Congestion management involves a combination of queuing and scheduling. Queuing (also known as buffering) is the temporary storage of excess packets. Queuing is activated when an output interface is experiencing congestion and deactivated when congestion clears. Congestion is detected by the queuing algorithm when a Layer 1 hardware queue present on physical interfaces, known as the transmit ring (Tx-ring or TxQ), is full. When the Tx-ring is not full anymore, this indicates that there is no congestion on the interface, and queueing is deactivated. Congestion can occur for one of these two reasons:

The input interface is faster than the output interface.
The output interface is receiving packets from multiple input interfaces.

When congestion is taking place, the queues fill up, and packets can be reordered by some of the queuing algorithms so that higher-priority packets exit the output interface sooner than lower-priority ones. At this point, a scheduling algorithm decides which packet to transmit next. Scheduling is always active, regardless of whether the interface is experiencing congestion.

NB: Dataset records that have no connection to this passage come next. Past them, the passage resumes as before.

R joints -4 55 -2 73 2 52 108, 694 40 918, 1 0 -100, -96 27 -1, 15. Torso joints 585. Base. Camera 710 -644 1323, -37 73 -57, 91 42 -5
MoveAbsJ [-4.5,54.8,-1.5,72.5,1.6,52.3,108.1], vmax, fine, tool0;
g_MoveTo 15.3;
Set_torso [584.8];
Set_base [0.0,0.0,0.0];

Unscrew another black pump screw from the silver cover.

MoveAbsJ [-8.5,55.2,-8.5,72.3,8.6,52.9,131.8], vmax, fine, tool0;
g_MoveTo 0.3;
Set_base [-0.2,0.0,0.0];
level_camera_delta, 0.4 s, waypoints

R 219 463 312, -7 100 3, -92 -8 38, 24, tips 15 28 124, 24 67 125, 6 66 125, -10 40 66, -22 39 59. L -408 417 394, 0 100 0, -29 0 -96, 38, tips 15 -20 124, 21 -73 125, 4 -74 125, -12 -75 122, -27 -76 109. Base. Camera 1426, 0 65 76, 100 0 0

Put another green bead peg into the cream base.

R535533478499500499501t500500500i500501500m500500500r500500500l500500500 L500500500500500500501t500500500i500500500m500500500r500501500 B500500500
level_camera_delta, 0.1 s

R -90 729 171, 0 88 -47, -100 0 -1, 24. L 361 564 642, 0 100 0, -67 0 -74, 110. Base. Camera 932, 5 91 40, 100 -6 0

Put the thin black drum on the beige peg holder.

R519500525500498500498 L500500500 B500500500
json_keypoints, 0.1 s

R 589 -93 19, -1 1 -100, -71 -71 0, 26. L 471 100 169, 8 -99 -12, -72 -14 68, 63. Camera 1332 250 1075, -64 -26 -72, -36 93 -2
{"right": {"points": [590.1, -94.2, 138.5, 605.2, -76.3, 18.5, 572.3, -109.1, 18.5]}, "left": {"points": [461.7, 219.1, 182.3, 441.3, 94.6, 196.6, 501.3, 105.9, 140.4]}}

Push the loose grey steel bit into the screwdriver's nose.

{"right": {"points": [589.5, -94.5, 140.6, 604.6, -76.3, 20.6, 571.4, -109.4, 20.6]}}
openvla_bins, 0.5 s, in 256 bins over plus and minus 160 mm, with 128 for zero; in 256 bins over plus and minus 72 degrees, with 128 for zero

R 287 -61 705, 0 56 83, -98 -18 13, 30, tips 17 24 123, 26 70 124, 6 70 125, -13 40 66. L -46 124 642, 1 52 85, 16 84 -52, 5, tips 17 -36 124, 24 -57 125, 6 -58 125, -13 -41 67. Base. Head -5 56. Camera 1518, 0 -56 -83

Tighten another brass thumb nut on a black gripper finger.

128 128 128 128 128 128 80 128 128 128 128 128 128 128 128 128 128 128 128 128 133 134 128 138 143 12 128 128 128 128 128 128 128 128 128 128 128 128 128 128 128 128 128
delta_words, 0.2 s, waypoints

There are many queuing algorithms available, but most of them are not adequate for modern rich-media networks carrying voice and high-definition video traffic because they were designed before these traffic types came to be. The legacy queuing algorithms that predate the MQC architecture include the following:

First-in, first-out queuing (FIFO): FIFO involves a single queue where the first packet to be placed on the output interface queue is the first packet to leave the interface (first come, first served). In FIFO queuing, all traffic belongs to the same class.
Round robin: With round robin, queues are serviced in sequence one after the other, and each queue processes one packet only. No queues starve with round robin because every queue gets an opportunity to send one packet every round. No queue has priority over others, and if the packet sizes from all queues are about the same, the interface bandwidth is shared equally across the round robin queues. A limitation of round robin is it does not include a mechanism to prioritize traffic.
Weighted round robin (WRR): WRR was developed to provide prioritization capabilities for round robin. It allows a weight to be assigned to each queue, and based on that weight, each queue effectively receives a portion of the interface bandwidth that is not necessarily equal to the other queues’ portions.
Custom queuing (CQ): CQ is a Cisco implementation of WRR that involves a set of 16 queues with a round-robin scheduler and FIFO queueing within each queue. Each queue can be customized with a portion of the link bandwidth for each selected traffic type. If a particular type of traffic is not using the bandwidth reserved for it, other traffic types may use the unused bandwidth. CQ causes long delays and also suffers from all the same problems as FIFO within each of the 16 queues that it uses for traffic classification.
Priority queuing (PQ): With PQ, a set of four queues (high, medium, normal, and low) are served in strict-priority order, with FIFO queueing within each queue. The high-priority queue is always serviced first, and lower-priority queues are serviced only when all higher-priority queues are empty. For example, the medium queue is serviced only when the high-priority queue is empty. The normal queue is serviced only when the high and medium queues are empty; finally, the low queue is serviced only when all the other queues are empty. At any point in time, if a packet arrives for a higher queue, the packet from the higher queue is processed before any packets in lower-level queues. For this reason, if the higher-priority queues are continuously being serviced, the lower-priority queues are starved.
Weighted fair queuing (WFQ): The WFQ algorithm automatically divides the interface bandwidth by the number of flows (weighted by IP Precedence) to allocate bandwidth fairly among all flows. This method provides better service for high-priority real-time flows but can’t provide a fixed-bandwidth guarantee for any particular flow.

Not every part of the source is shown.